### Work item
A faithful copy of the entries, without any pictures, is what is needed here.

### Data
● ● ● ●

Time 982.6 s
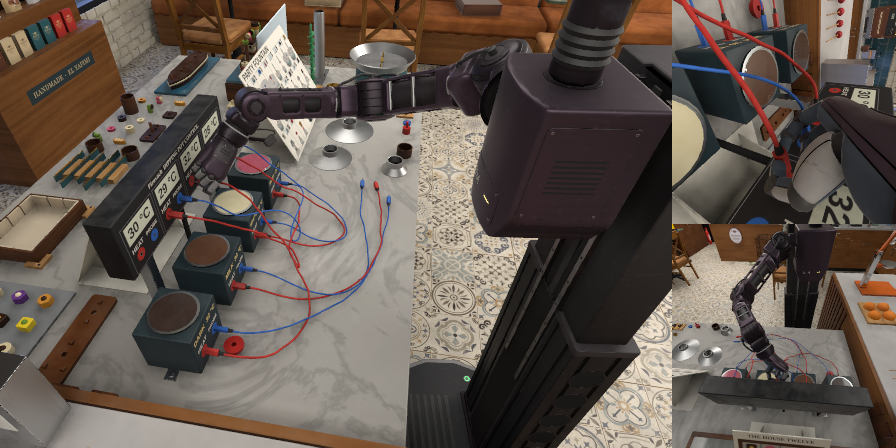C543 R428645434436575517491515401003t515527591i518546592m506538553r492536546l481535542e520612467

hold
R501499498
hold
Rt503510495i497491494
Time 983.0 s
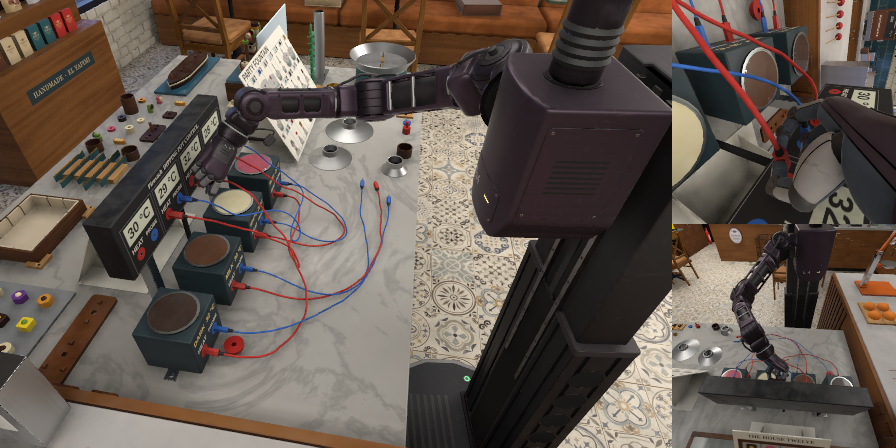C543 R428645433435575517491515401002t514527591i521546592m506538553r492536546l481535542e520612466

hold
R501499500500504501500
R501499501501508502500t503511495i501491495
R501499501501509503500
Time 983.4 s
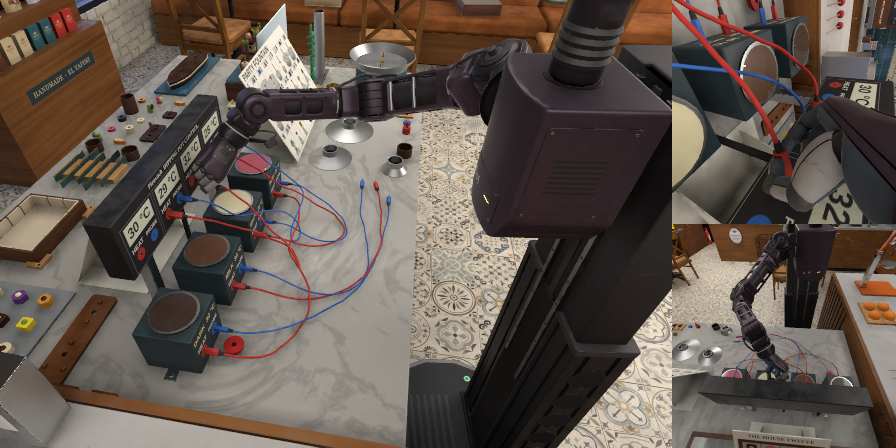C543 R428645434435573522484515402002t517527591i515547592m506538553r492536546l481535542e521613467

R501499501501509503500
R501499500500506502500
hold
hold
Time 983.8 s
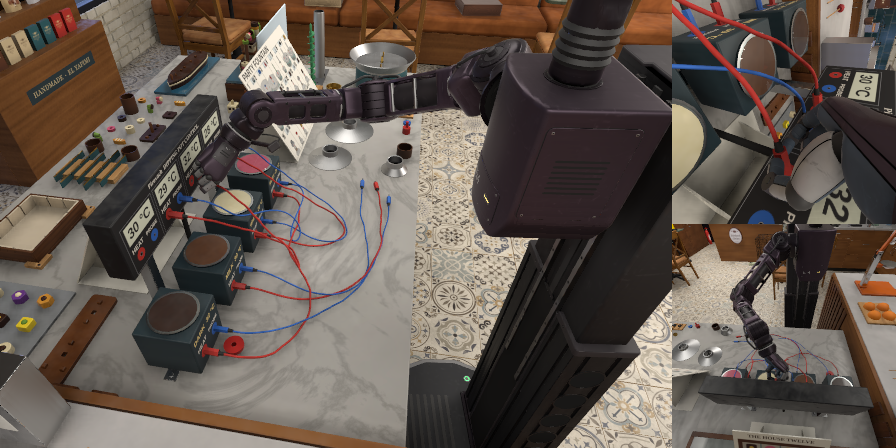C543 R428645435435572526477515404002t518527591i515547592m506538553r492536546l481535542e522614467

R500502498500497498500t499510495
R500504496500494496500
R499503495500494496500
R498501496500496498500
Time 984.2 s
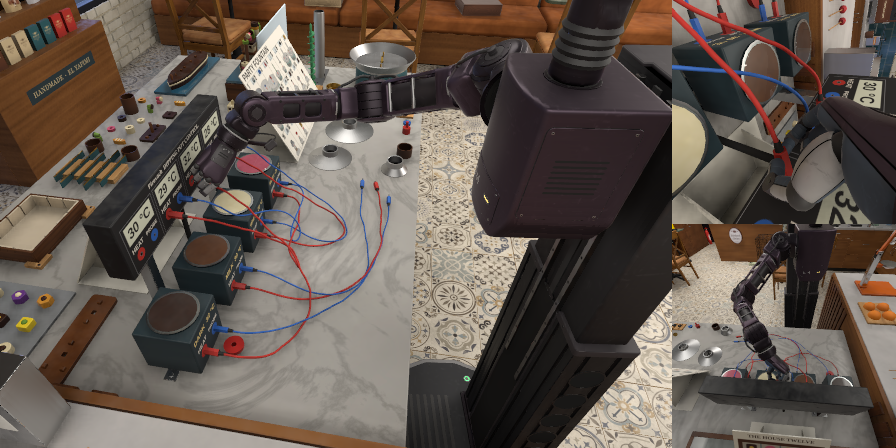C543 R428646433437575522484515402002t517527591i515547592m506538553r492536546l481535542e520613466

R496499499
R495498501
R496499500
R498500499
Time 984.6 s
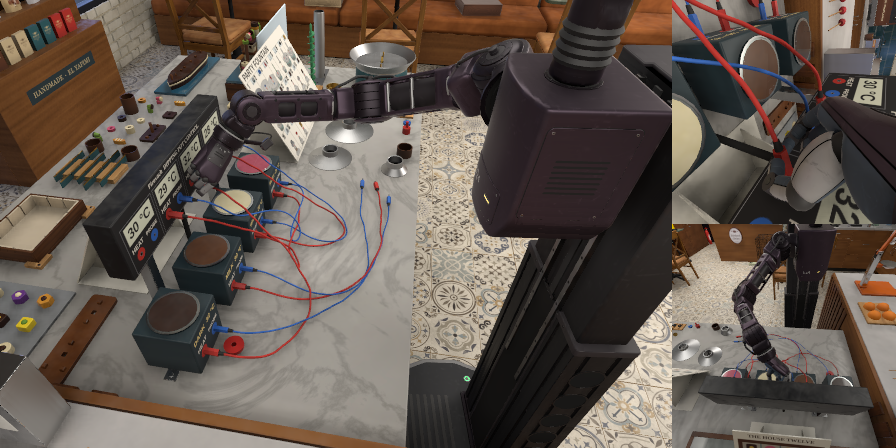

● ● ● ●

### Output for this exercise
Time 982.6 s
C543 R428645434436575517491515401003t515527591i518546592m506538553r492536546l481535542e520612467

hold
R501499498
hold
Rt503510495i497491494
Time 983.0 s
C543 R428645433435575517491515401002t514527591i521546592m506538553r492536546l481535542e520612466

hold
R501499500500504501500
R501499501501508502500t503511495i501491495
R501499501501509503500
Time 983.4 s
C543 R428645434435573522484515402002t517527591i515547592m506538553r492536546l481535542e521613467

R501499501501509503500
R501499500500506502500
hold
hold
Time 983.8 s
C543 R428645435435572526477515404002t518527591i515547592m506538553r492536546l481535542e522614467

R500502498500497498500t499510495
R500504496500494496500
R499503495500494496500
R498501496500496498500
Time 984.2 s
C543 R428646433437575522484515402002t517527591i515547592m506538553r492536546l481535542e520613466

R496499499
R495498501
R496499500
R498500499
Time 984.6 s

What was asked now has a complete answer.